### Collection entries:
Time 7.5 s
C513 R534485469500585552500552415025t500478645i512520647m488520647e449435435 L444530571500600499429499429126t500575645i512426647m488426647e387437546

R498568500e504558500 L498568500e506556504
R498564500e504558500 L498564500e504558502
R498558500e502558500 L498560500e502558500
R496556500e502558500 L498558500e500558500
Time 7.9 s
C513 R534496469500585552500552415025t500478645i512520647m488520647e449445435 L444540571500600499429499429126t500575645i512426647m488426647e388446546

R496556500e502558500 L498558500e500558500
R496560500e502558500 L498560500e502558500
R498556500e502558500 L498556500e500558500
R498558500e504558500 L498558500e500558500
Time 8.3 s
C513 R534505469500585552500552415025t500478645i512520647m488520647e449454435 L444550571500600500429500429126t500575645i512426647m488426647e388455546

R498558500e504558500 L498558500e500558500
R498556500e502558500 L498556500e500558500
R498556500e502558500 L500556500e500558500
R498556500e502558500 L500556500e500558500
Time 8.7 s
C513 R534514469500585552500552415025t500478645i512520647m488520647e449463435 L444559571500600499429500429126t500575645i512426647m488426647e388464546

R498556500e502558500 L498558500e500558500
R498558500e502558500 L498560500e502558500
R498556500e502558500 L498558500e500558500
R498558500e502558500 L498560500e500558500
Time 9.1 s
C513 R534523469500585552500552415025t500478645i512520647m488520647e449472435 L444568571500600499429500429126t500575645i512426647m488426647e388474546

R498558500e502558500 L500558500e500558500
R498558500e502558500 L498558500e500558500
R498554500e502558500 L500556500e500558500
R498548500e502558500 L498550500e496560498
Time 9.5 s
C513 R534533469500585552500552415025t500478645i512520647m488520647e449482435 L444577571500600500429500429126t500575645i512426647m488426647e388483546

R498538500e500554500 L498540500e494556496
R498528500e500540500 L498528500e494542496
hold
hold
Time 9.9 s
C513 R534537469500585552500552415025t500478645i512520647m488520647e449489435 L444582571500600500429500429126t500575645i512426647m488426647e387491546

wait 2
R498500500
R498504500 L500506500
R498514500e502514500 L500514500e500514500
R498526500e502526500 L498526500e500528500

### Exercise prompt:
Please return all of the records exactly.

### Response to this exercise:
Time 7.5 s
C513 R534485469500585552500552415025t500478645i512520647m488520647e449435435 L444530571500600499429499429126t500575645i512426647m488426647e387437546

R498568500e504558500 L498568500e506556504
R498564500e504558500 L498564500e504558502
R498558500e502558500 L498560500e502558500
R496556500e502558500 L498558500e500558500
Time 7.9 s
C513 R534496469500585552500552415025t500478645i512520647m488520647e449445435 L444540571500600499429499429126t500575645i512426647m488426647e388446546

R496556500e502558500 L498558500e500558500
R496560500e502558500 L498560500e502558500
R498556500e502558500 L498556500e500558500
R498558500e504558500 L498558500e500558500
Time 8.3 s
C513 R534505469500585552500552415025t500478645i512520647m488520647e449454435 L444550571500600500429500429126t500575645i512426647m488426647e388455546

R498558500e504558500 L498558500e500558500
R498556500e502558500 L498556500e500558500
R498556500e502558500 L500556500e500558500
R498556500e502558500 L500556500e500558500
Time 8.7 s
C513 R534514469500585552500552415025t500478645i512520647m488520647e449463435 L444559571500600499429500429126t500575645i512426647m488426647e388464546

R498556500e502558500 L498558500e500558500
R498558500e502558500 L498560500e502558500
R498556500e502558500 L498558500e500558500
R498558500e502558500 L498560500e500558500
Time 9.1 s
C513 R534523469500585552500552415025t500478645i512520647m488520647e449472435 L444568571500600499429500429126t500575645i512426647m488426647e388474546

R498558500e502558500 L500558500e500558500
R498558500e502558500 L498558500e500558500
R498554500e502558500 L500556500e500558500
R498548500e502558500 L498550500e496560498
Time 9.5 s
C513 R534533469500585552500552415025t500478645i512520647m488520647e449482435 L444577571500600500429500429126t500575645i512426647m488426647e388483546

R498538500e500554500 L498540500e494556496
R498528500e500540500 L498528500e494542496
hold
hold
Time 9.9 s
C513 R534537469500585552500552415025t500478645i512520647m488520647e449489435 L444582571500600500429500429126t500575645i512426647m488426647e387491546

wait 2
R498500500
R498504500 L500506500
R498514500e502514500 L500514500e500514500
R498526500e502526500 L498526500e500528500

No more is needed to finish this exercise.